Book Read Free

Days of the Dead

Page 6

by Barbara Hambly


  January, stepping over to the rail and following his gaze, saw an extremely handsome traveling-coach draw up in the courtyard, barely to be seen through the dust-cloud raised by its six matched bay horses and innumerable brightly-liveried outriders. A slender, graying, and extremely dandified gentleman in a suit of elaborately-ruched red linen stepped from the vehicle, bowing as he gave his hand to help down an elderly matron with a nose like a hatchet and enough diamonds around her throat to purchase the populations of several villages.
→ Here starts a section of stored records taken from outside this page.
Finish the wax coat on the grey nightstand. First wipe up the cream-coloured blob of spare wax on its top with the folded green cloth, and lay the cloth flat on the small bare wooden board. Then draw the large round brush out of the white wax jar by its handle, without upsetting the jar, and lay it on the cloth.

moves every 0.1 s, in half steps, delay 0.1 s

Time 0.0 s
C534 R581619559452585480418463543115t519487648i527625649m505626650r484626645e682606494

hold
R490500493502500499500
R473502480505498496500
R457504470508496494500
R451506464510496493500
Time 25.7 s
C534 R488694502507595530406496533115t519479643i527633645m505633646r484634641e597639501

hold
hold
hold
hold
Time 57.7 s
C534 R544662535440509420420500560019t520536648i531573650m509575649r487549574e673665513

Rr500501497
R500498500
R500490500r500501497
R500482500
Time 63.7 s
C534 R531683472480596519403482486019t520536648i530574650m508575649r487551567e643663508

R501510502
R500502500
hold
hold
  “Doña Imelda de Bujerio,” identified Hannibal, coming to the rail at January’s side. “The gent in crimson is her son, Don Rafael; he’ll explain to you a little later what it’s like to be a black slave on a sugar plantation, he knows all about it from reading the novels of the Duchesse de Duras.”

  A second coach—smaller and plainer than the first—came through the gates. By the way Doña Imelda immediately began giving orders to the man and two women who got out it was clear that these were servants.
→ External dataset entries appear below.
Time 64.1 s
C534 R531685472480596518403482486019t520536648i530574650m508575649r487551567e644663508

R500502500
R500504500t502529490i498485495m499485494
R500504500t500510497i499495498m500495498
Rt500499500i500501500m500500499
  “In addition to being betrothed to that minx Valentina, Don Rafael is engaged with Don Prospero in selling cattle to the Army for the invasion of Texas. Doña Imelda was part of the group sitting out with me here on the night of the wedding-feast, along with Valla’s duenna Doña Filomena Borregos. Procul este, severae . . . Señora Lorcha was here, too, playing dragon to her daughter the lovely Natividad, like the three Fates accompanying the Graces, though to do her justice, Doña Filomena is a sweet-natured soul, if a trifle fond of her sherry, and mended my shirts for me up until the time I was accused of murdering her nephew. Ah, there’s Doña Josefa. . . .”

  A woman emerged into the light, dust, and confusion of the courtyard, clothed and veiled in funereal black unrelieved by the slightest brightness of ribbon or jewel.
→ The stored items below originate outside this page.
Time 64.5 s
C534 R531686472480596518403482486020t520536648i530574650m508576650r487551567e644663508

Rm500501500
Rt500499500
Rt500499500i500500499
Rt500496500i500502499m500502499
  “There’s a gate just beside the stair,” provided Hannibal. “It leads through to the ladies’ courtyard that lies to the north of this building. Doña Josefa, her daughter Paloma, Valla, and Doña Filomena dwell there in a sort of Catholicized purdah. Up until a few months ago Josefa’s son Casimiro was in there as well. Casimiro’s eight, and has just been promoted to that room down at the far corner on the other side of the stair. Señora Lorcha, I might add, was livid that she and her daughter weren’t allotted rooms in the ladies’ courtyard, but there are limits, even in this household. I wonder if we’ll be privileged to witness . . . Ah, yes! Here they are now.”

  Hannibal leaned his chin on the railing, like a man high in the gallery of a theater looking down upon the stage, and January, looking past him, saw another little group of vaqueros ride into the yard, guarding two women in black. The taller, dismounting, seemed to ooze from the saddle and into the arms of the vaquero who sprang to assist her down; her riding-dress was cut so as to leave no one in the slightest doubt as to her charms. The vaqueros sent an Indian servant to bring a bench for the shorter woman to dismount. She was stocky, stubby, and moved with a kind of stiff wariness. Even though she was veiled, January could sense the bitter watchfulness of her eyes.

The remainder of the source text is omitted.